Hizo un ademán de desdén hacia la carpeta abierta que contenía el historial clínico.

—Allí dice monopatín, y es ahí donde habrá lucha.

Bosch asintió. Golliher volvió a colocar las dos radiografías en la carpeta, cerró ésta y se la guardó en el maletín.

—Bueno, doctor, gracias por hacerse un hueco para recibirme aquí. Creo que…

—¿Detective Bosch?

—¿Sí?

—El otro día pareció muy incómodo cuando yo mencioné la necesidad de tener fe en lo que hacemos. Básicamente, cambió de tema.

—Es cierto que no es un tema en el que me sienta a gusto.

—Yo diría que en su línea de trabajo sería fundamental tener una espiritualidad sana.

—No lo sé. A mi compañero le gusta culpar a los alienígenas del espacio exterior de todo lo malo. Supongo que eso también es sano.

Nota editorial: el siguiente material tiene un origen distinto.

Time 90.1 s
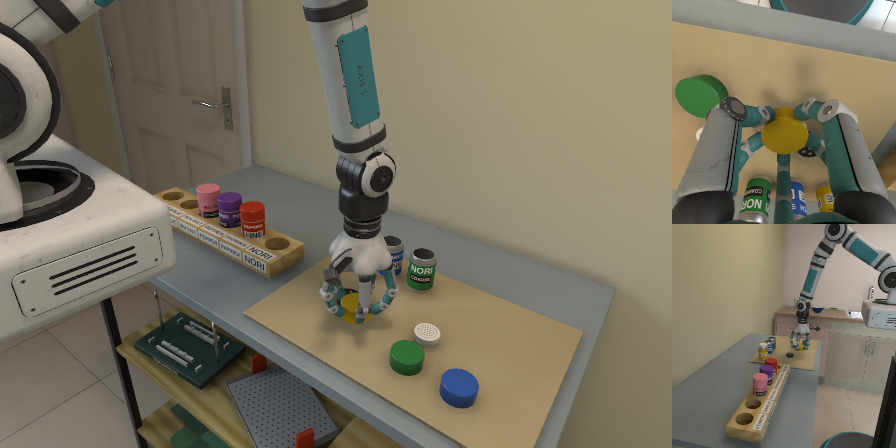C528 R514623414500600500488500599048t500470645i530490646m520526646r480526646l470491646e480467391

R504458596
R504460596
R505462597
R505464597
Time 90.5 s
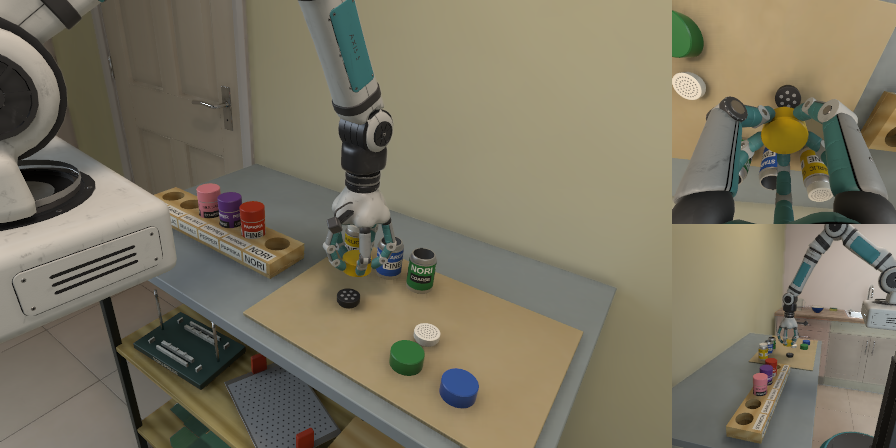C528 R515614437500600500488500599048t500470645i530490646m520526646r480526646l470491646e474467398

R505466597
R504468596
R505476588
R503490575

—Está usted evitando la cuestión.

Bosch se sintió cada vez más molesto y el sentimiento no tardó en convertirse en ira.

—¿Cuál es la pregunta, doctor? ¿Por qué le importo tanto yo y lo que crea o deje de creer?

—Porque es importante para mí. Yo estudio huesos. El marco de la vida. Y he llegado a creer que existe algo más que la sangre, los tejidos y los huesos. Hay algo que lo mantiene todo unido. Yo tengo algo dentro que nunca verá con los rayos X, algo que me mantiene unido y me ayuda a seguir adelante. Por eso, cuando encuentro a alguien que tiene un vacío allá donde yo llevo la fe, me asusto por él.

Bosch se lo quedó mirando unos segundos.

—Se equivoca conmigo. Yo tengo fe y tengo una misión. Llámelo religión azul, o como usted quiera. Es la fe en que esto no quedará impune. En que esos huesos han salido a la superficie por una razón. Han salido a la superficie para encontrarme y para que yo haga algo. Y eso es lo que me mantiene unido y me ayuda a seguir adelante. Y eso tampoco saldrá en ninguna radiografía, ¿de acuerdo?

Miró a Golliher en espera de una respuesta, pero el antropólogo no dijo nada.

—Tengo que irme, doctor —dijo Bosch finalmente—. Gracias por su ayuda. Me ha dejado las cosas muy claras.

Bosch dejó a Golliher allí, rodeado de los huesos oscuros sobre los que se había construido la ciudad.